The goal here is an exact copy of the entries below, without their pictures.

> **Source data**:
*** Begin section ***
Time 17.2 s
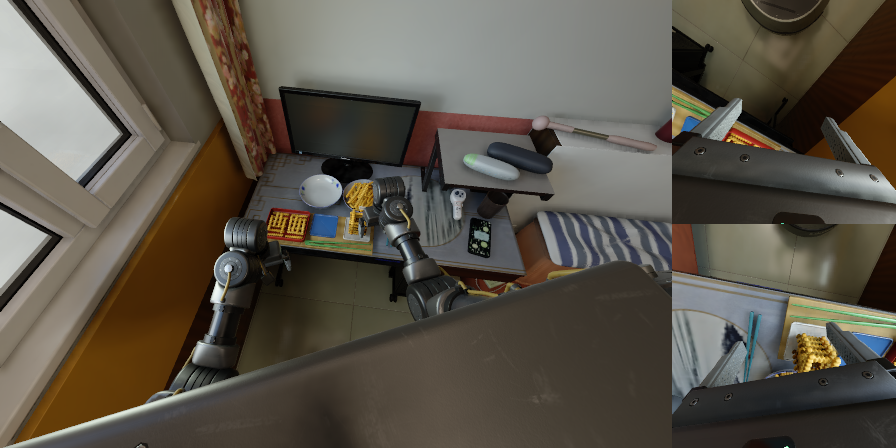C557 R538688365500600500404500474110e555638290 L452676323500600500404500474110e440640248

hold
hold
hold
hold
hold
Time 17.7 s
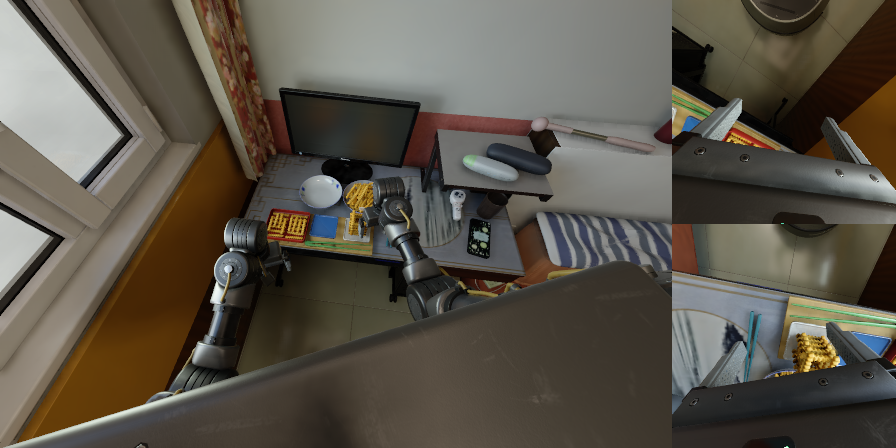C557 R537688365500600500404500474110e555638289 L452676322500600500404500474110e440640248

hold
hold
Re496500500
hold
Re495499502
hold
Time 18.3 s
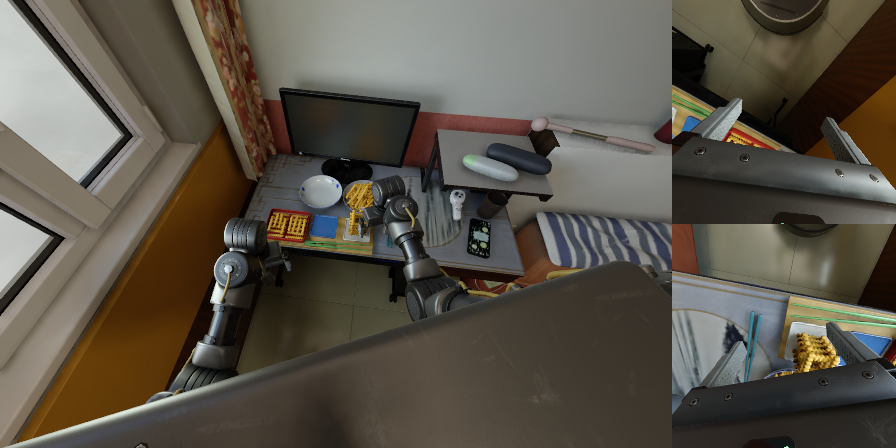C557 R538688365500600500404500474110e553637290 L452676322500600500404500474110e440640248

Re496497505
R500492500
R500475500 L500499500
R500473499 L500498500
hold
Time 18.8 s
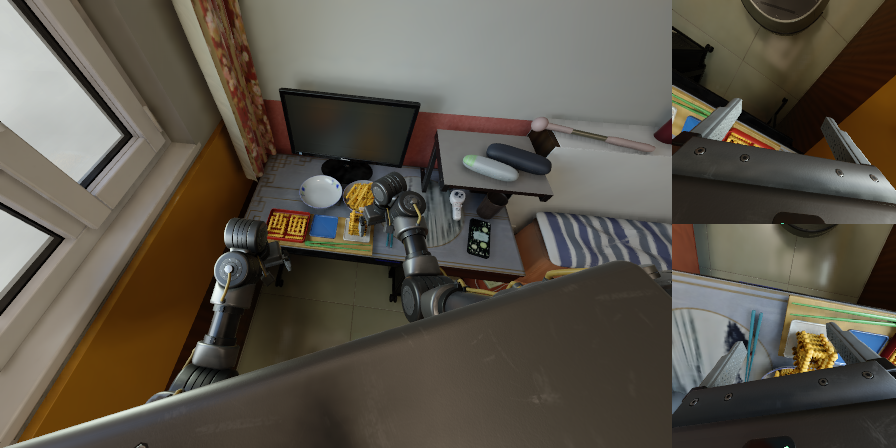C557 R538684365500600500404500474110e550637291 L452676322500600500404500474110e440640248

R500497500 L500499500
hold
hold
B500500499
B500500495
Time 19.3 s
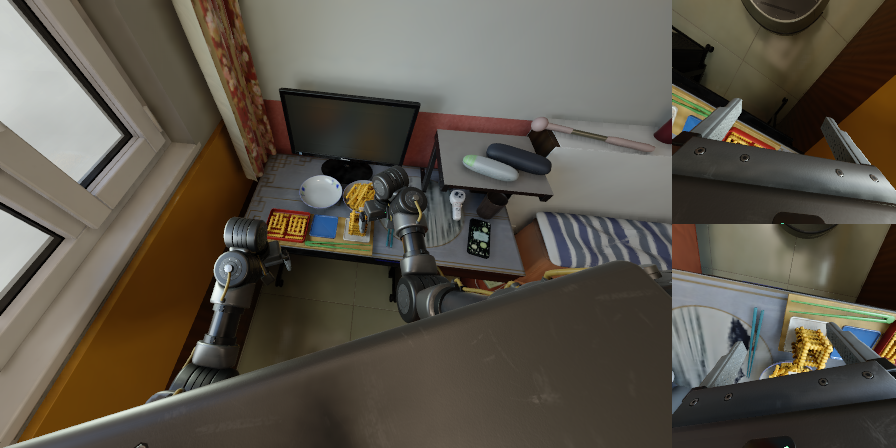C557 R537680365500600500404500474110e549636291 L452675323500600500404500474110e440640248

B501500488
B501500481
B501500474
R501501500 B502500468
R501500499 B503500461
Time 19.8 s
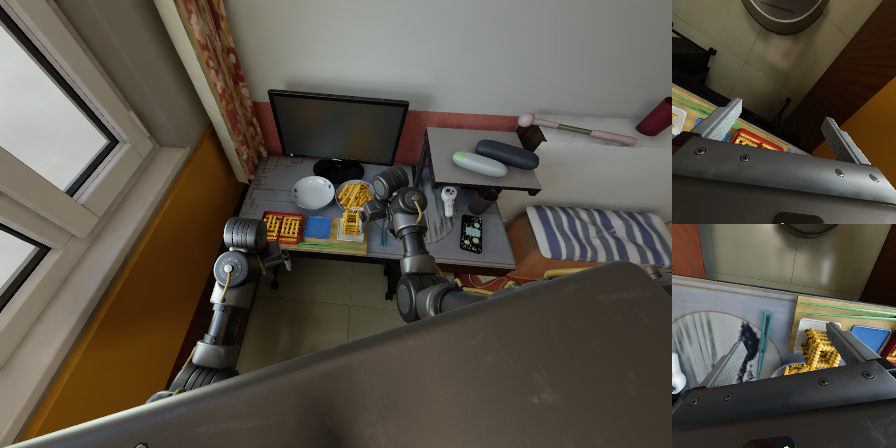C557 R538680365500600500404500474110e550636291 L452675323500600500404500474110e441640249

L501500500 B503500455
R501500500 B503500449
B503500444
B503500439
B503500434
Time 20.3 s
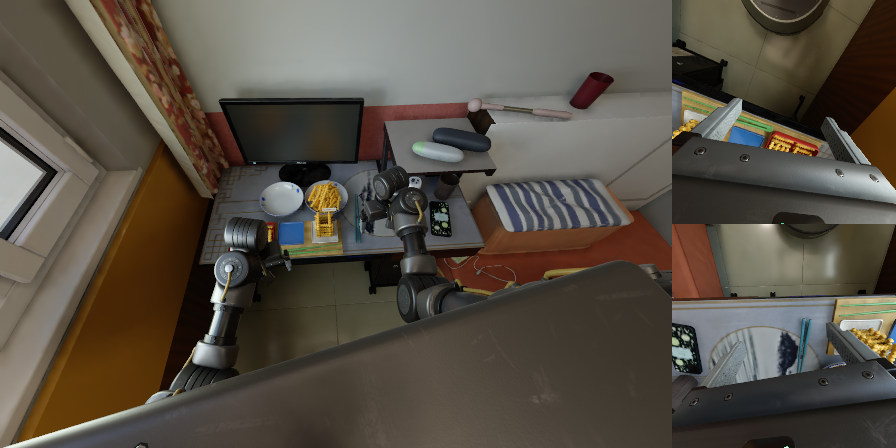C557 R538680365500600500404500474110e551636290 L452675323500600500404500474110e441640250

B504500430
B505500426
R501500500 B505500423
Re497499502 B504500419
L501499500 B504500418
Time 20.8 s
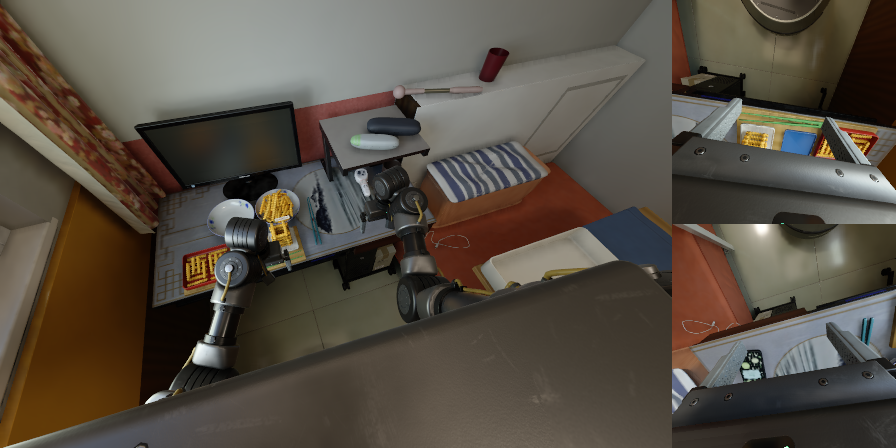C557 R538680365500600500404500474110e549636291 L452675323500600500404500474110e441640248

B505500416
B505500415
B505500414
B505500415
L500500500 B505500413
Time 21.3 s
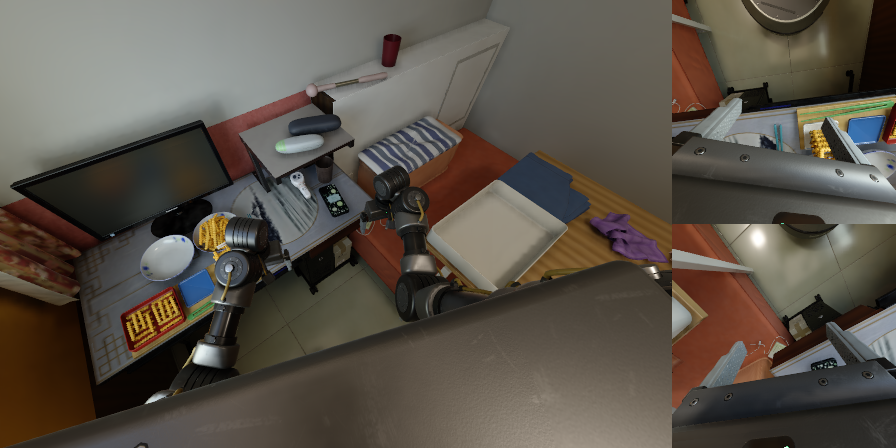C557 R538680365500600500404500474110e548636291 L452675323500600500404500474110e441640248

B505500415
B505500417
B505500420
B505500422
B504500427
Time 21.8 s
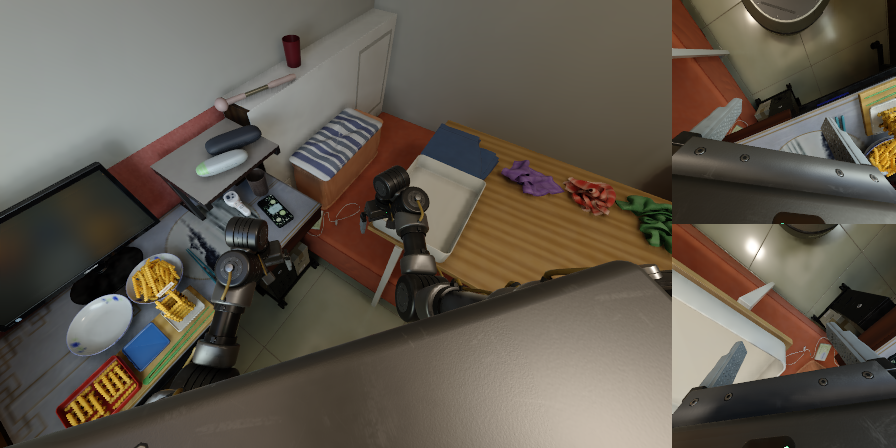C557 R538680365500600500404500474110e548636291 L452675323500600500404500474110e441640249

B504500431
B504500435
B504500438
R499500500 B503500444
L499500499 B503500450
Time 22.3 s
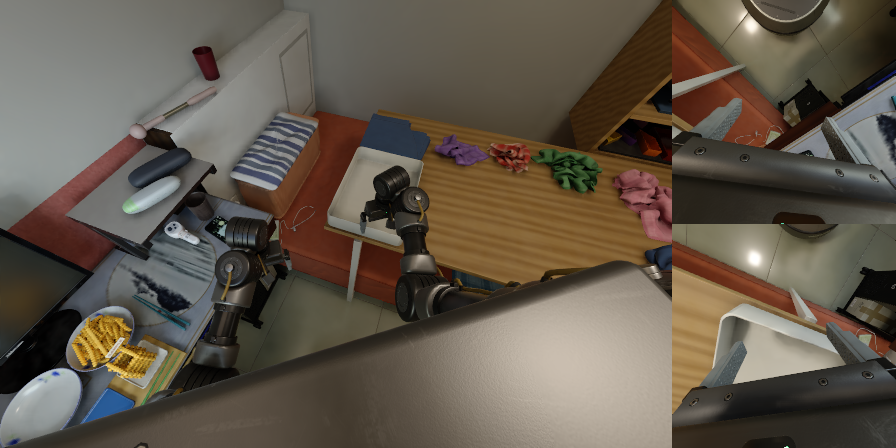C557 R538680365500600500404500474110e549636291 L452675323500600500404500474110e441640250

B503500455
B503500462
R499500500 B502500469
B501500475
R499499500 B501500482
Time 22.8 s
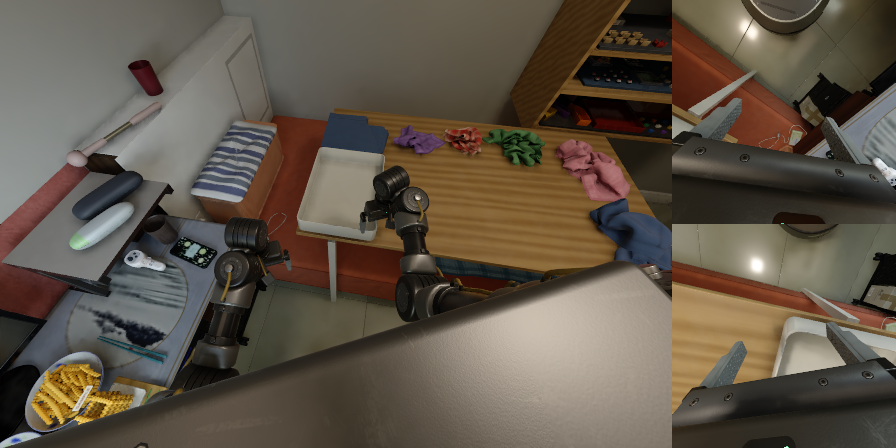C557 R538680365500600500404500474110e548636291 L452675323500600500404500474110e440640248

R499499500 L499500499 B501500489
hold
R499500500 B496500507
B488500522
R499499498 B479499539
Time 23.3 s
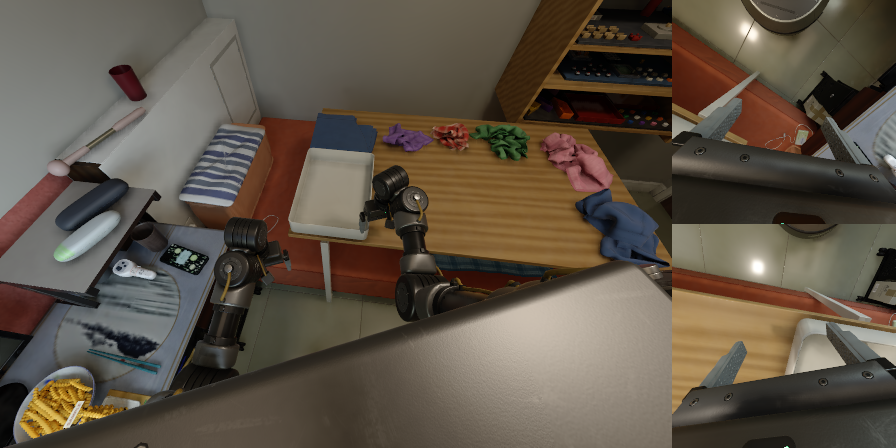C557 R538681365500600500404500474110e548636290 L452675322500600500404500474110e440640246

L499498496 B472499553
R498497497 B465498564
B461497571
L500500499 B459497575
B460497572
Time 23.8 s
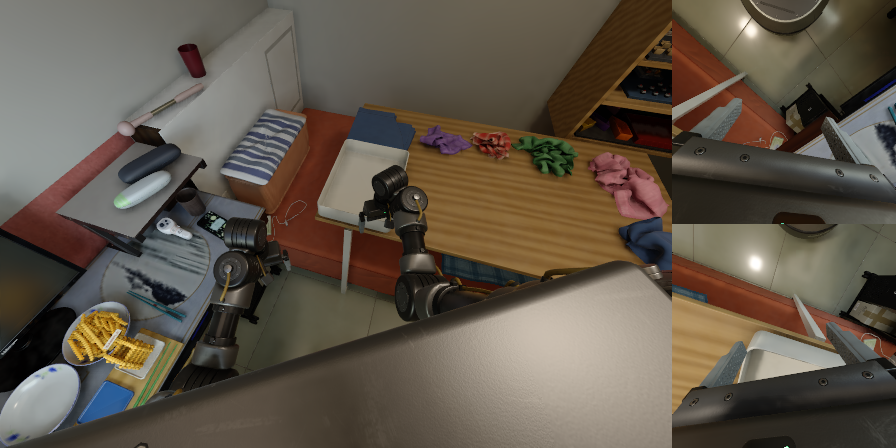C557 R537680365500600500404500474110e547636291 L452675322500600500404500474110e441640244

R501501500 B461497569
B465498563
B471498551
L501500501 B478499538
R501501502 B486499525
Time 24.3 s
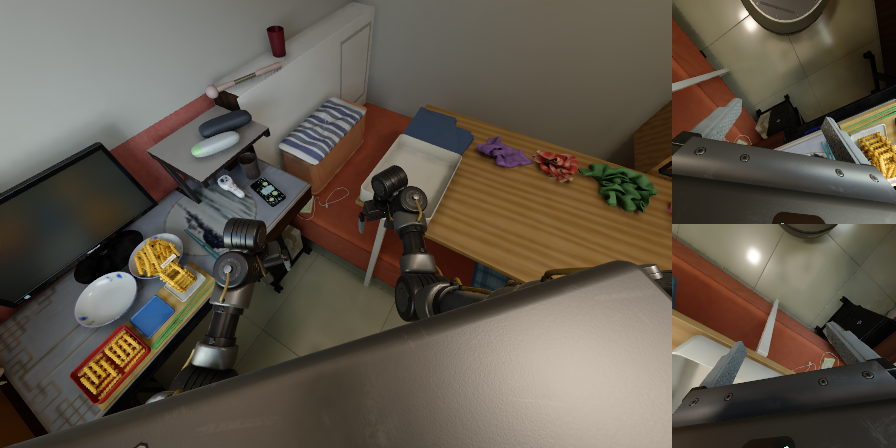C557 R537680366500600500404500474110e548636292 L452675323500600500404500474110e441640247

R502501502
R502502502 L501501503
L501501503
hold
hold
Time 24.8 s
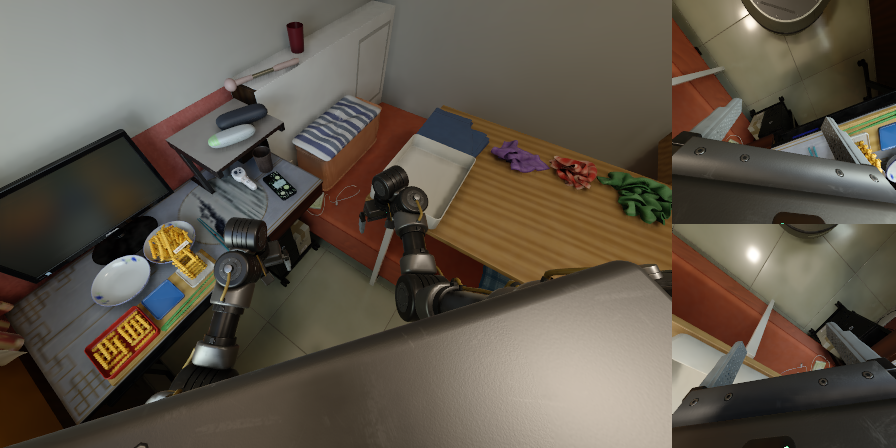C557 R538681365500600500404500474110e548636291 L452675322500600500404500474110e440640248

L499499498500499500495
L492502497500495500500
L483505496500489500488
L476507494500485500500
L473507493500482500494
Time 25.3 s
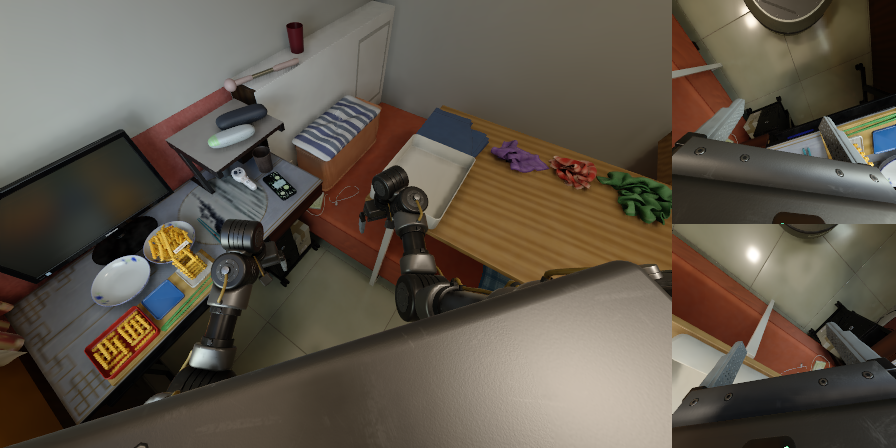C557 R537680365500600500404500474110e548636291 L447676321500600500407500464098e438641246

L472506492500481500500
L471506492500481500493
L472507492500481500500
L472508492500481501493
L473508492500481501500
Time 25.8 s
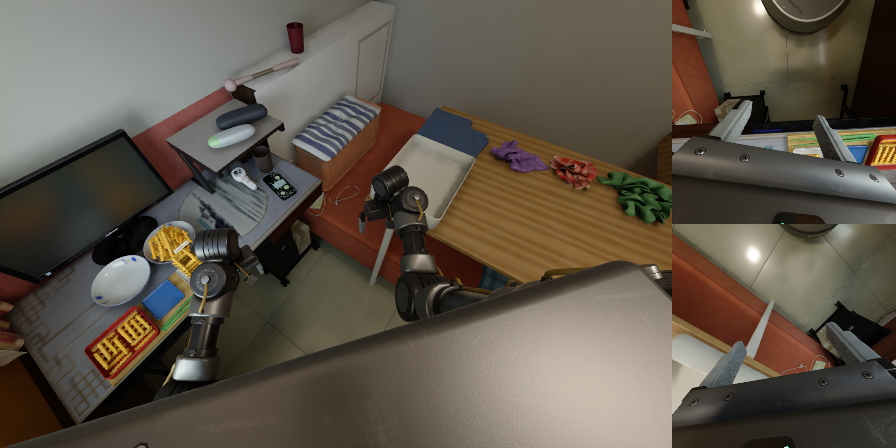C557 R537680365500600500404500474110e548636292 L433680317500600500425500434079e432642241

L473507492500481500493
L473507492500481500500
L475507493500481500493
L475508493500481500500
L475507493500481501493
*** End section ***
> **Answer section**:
Time 17.2 s
C557 R538688365500600500404500474110e555638290 L452676323500600500404500474110e440640248

hold
hold
hold
hold
hold
Time 17.7 s
C557 R537688365500600500404500474110e555638289 L452676322500600500404500474110e440640248

hold
hold
Re496500500
hold
Re495499502
hold
Time 18.3 s
C557 R538688365500600500404500474110e553637290 L452676322500600500404500474110e440640248

Re496497505
R500492500
R500475500 L500499500
R500473499 L500498500
hold
Time 18.8 s
C557 R538684365500600500404500474110e550637291 L452676322500600500404500474110e440640248

R500497500 L500499500
hold
hold
B500500499
B500500495
Time 19.3 s
C557 R537680365500600500404500474110e549636291 L452675323500600500404500474110e440640248

B501500488
B501500481
B501500474
R501501500 B502500468
R501500499 B503500461
Time 19.8 s
C557 R538680365500600500404500474110e550636291 L452675323500600500404500474110e441640249

L501500500 B503500455
R501500500 B503500449
B503500444
B503500439
B503500434
Time 20.3 s
C557 R538680365500600500404500474110e551636290 L452675323500600500404500474110e441640250

B504500430
B505500426
R501500500 B505500423
Re497499502 B504500419
L501499500 B504500418
Time 20.8 s
C557 R538680365500600500404500474110e549636291 L452675323500600500404500474110e441640248

B505500416
B505500415
B505500414
B505500415
L500500500 B505500413
Time 21.3 s
C557 R538680365500600500404500474110e548636291 L452675323500600500404500474110e441640248

B505500415
B505500417
B505500420
B505500422
B504500427
Time 21.8 s
C557 R538680365500600500404500474110e548636291 L452675323500600500404500474110e441640249

B504500431
B504500435
B504500438
R499500500 B503500444
L499500499 B503500450
Time 22.3 s
C557 R538680365500600500404500474110e549636291 L452675323500600500404500474110e441640250

B503500455
B503500462
R499500500 B502500469
B501500475
R499499500 B501500482
Time 22.8 s
C557 R538680365500600500404500474110e548636291 L452675323500600500404500474110e440640248

R499499500 L499500499 B501500489
hold
R499500500 B496500507
B488500522
R499499498 B479499539
Time 23.3 s
C557 R538681365500600500404500474110e548636290 L452675322500600500404500474110e440640246

L499498496 B472499553
R498497497 B465498564
B461497571
L500500499 B459497575
B460497572
Time 23.8 s
C557 R537680365500600500404500474110e547636291 L452675322500600500404500474110e441640244

R501501500 B461497569
B465498563
B471498551
L501500501 B478499538
R501501502 B486499525
Time 24.3 s
C557 R537680366500600500404500474110e548636292 L452675323500600500404500474110e441640247

R502501502
R502502502 L501501503
L501501503
hold
hold
Time 24.8 s
C557 R538681365500600500404500474110e548636291 L452675322500600500404500474110e440640248

L499499498500499500495
L492502497500495500500
L483505496500489500488
L476507494500485500500
L473507493500482500494
Time 25.3 s
C557 R537680365500600500404500474110e548636291 L447676321500600500407500464098e438641246

L472506492500481500500
L471506492500481500493
L472507492500481500500
L472508492500481501493
L473508492500481501500
Time 25.8 s
C557 R537680365500600500404500474110e548636292 L433680317500600500425500434079e432642241

L473507492500481500493
L473507492500481500500
L475507493500481500493
L475508493500481500500
L475507493500481501493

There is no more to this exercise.